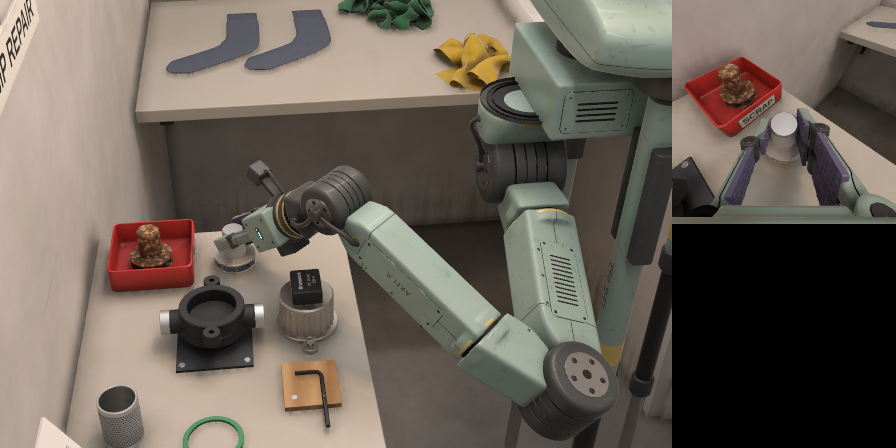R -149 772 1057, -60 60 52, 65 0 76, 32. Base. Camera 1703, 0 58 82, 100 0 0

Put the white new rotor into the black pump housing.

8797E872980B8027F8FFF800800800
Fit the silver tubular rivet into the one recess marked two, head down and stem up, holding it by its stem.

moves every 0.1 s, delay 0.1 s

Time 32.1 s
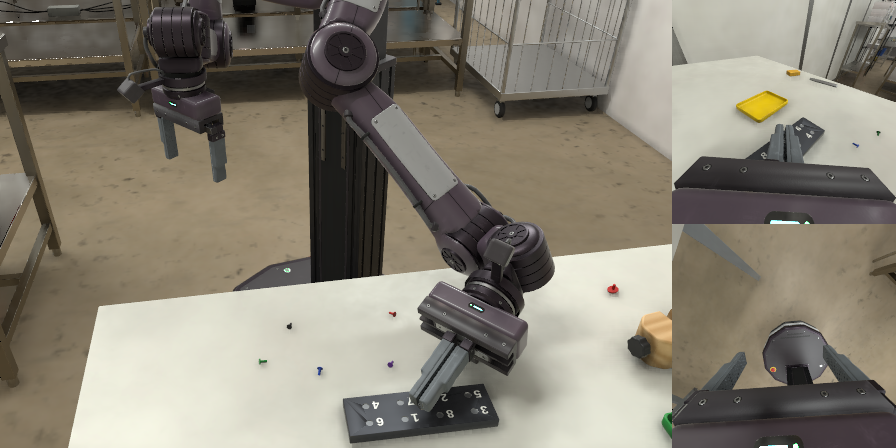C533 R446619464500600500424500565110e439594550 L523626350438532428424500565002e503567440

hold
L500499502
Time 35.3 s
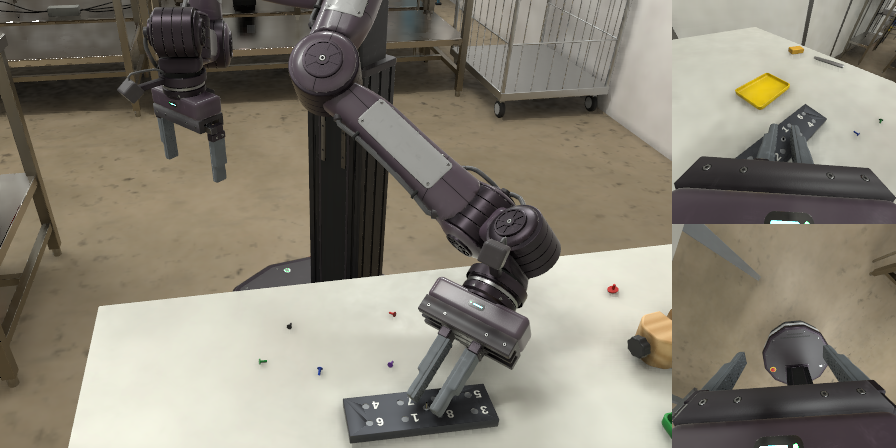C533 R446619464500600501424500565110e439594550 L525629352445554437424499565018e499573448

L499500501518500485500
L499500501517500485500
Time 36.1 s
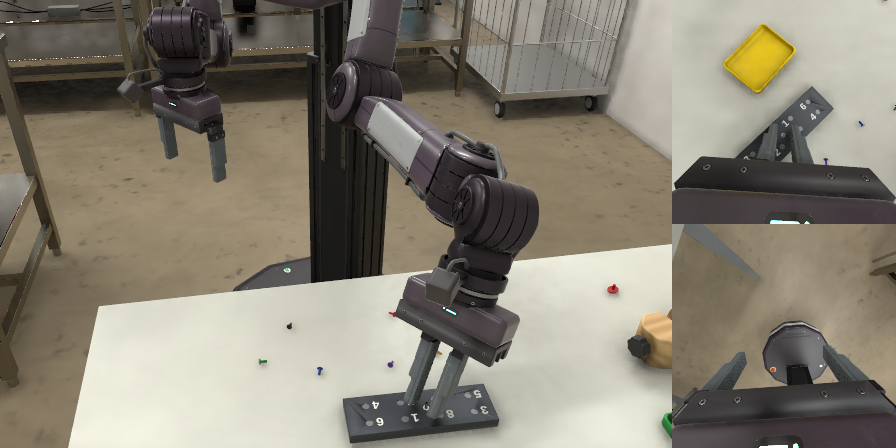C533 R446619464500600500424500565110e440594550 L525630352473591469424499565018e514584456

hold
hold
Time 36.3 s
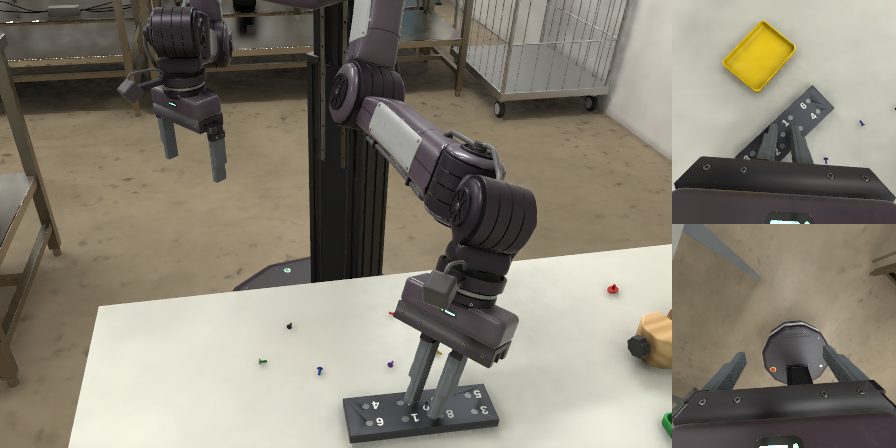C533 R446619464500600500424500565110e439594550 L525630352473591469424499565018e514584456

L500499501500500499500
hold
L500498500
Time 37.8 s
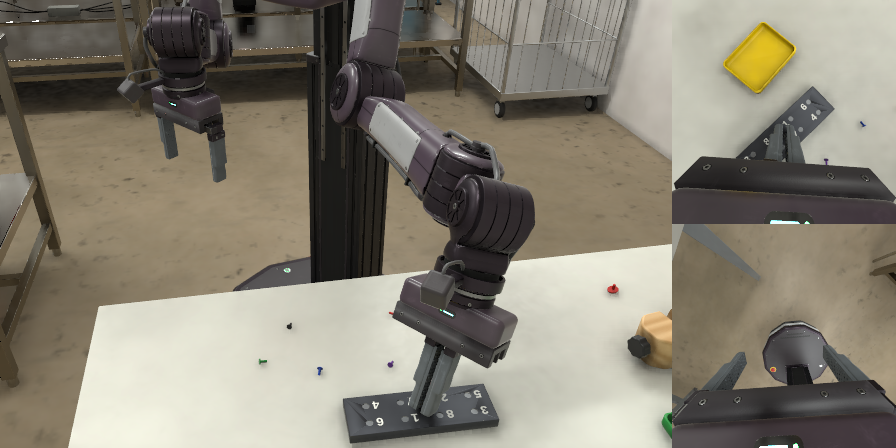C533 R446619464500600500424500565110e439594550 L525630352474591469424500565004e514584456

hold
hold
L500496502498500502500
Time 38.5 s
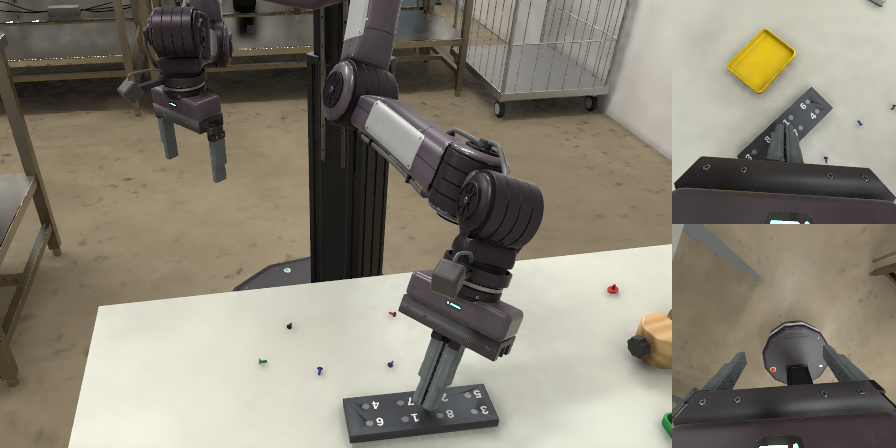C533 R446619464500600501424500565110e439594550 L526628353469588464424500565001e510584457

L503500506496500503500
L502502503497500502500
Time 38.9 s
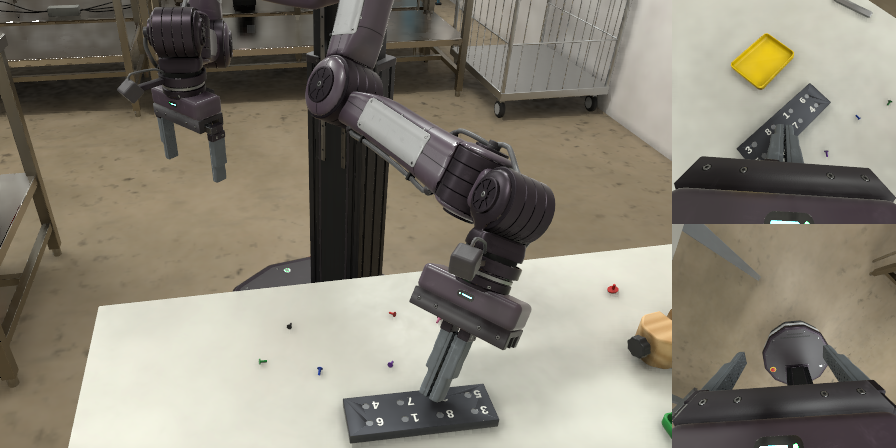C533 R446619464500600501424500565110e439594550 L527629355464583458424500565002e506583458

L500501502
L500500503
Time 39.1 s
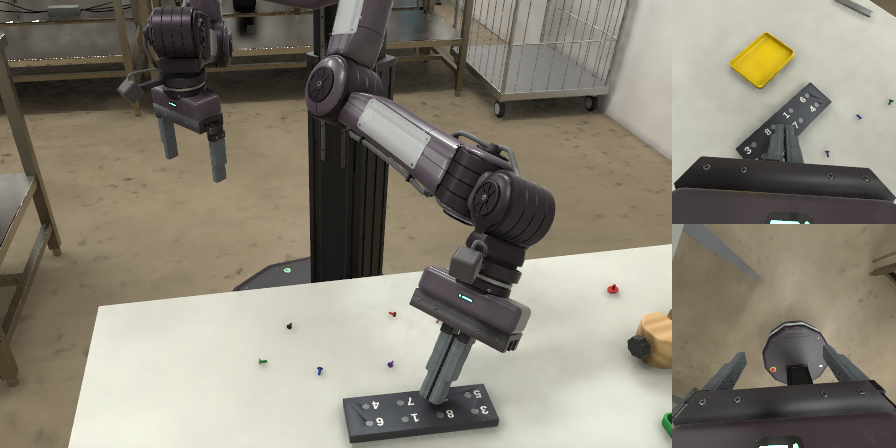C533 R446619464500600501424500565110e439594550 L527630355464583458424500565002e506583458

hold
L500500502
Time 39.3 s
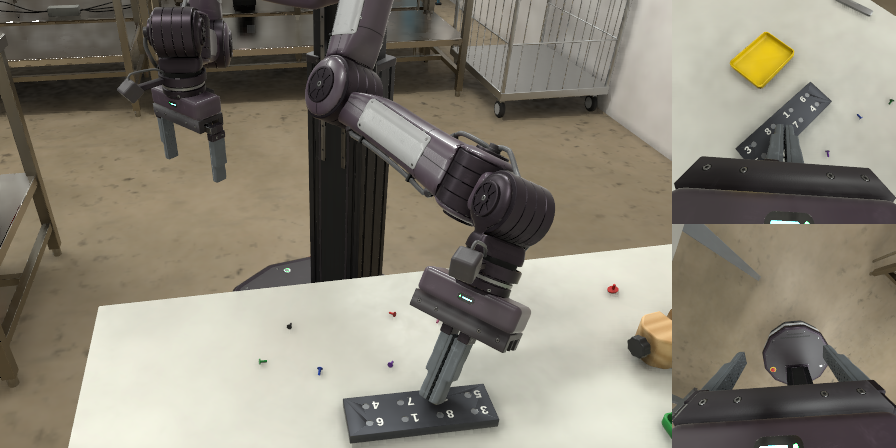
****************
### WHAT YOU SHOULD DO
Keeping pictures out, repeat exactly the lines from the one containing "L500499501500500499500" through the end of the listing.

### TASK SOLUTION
L500499501500500499500
hold
L500498500
Time 37.8 s
C533 R446619464500600500424500565110e439594550 L525630352474591469424500565004e514584456

hold
hold
L500496502498500502500
Time 38.5 s
C533 R446619464500600501424500565110e439594550 L526628353469588464424500565001e510584457

L503500506496500503500
L502502503497500502500
Time 38.9 s
C533 R446619464500600501424500565110e439594550 L527629355464583458424500565002e506583458

L500501502
L500500503
Time 39.1 s
C533 R446619464500600501424500565110e439594550 L527630355464583458424500565002e506583458

hold
L500500502
Time 39.3 s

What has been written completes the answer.